Here at ICO, we hope that you’ll learn just how much fun Spanish can be.  Like any language, Spanish is full of colorful slang expressions.  On Fridays, we’ll be teaching you a combination of useful everyday words and fun common colloquialisms.


Ganas doesn’t translate well to English.  It means desire, interest, or sometimes motivation.  Sometimes it’s singular, and sometimes it’s plural.  The simplest way to understand its meaning is to consider a number of idiomatic phrases.

tener ganas (de hacer algo)            to feel like doing something

Tengo ganas de cantar.  I feel like singing.  No tengo ganas de salir.  I don’t feel like going out.  Do you want to have dinner at my house?  No, es que no tengo ganas.  (No, I don’t feel like it.)  No tengo ganas de hacer nada.  I don’t feel like doing anything at all.  And so on and so forth.
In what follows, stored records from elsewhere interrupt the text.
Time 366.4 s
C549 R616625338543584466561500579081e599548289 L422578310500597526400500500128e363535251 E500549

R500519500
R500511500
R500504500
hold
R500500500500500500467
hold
dar(le) ganas (a alguien)            to make someone feel like something

Watching you eat me da ganas de un taco (makes me feel like a taco).  Sitting in class for eight hours a day me da ganas de gritar (makes me want to scream).  After all, ganas is something you have, so something can give them to you.

se me da la gana                I feel like it

I will go to the party si se me da la gana.  I will clean my room eventually, cuando se me dé la gana (when I get around to feeling like it).

de (buena / mala) gana            willingly / unwillingly

If you mop the kitchen floor and take out the trash, but only de mala gana, you’re doing it unwillingly.  If you do it de buena gana, you’ve got a smile on your face and might even be talking about how cleanliness is next to Godliness.

mantener las ganas                stay motivated
perder las ganas                lose interest
echar ganas                    put your heart into something

If you are working on a long project, it can be hard to mantener las ganas.  If you’ve worked hard all week, by the end of the weekend it’s possible that has perdido las ganas.  But échale ganas, put your heart into it.

quedarse con las ganas            to be unsatisfied

All week long, tenía ganas de un helado de chocolate (I wanted a chocolate ice cream).  But the store closed just as I got there, and me quedé con las ganas (I was unsatisfied because I couldn’t fulfill that need).  Every time I’ve tried to call my best friend, she hasn’t been home, and so me quedé con las ganas.  You know that feeling where you just haven’t quite satisfied a craving – usually because something got in your way – and you are exceedingly frustrated?  That is what it means to quedarse con las ganas.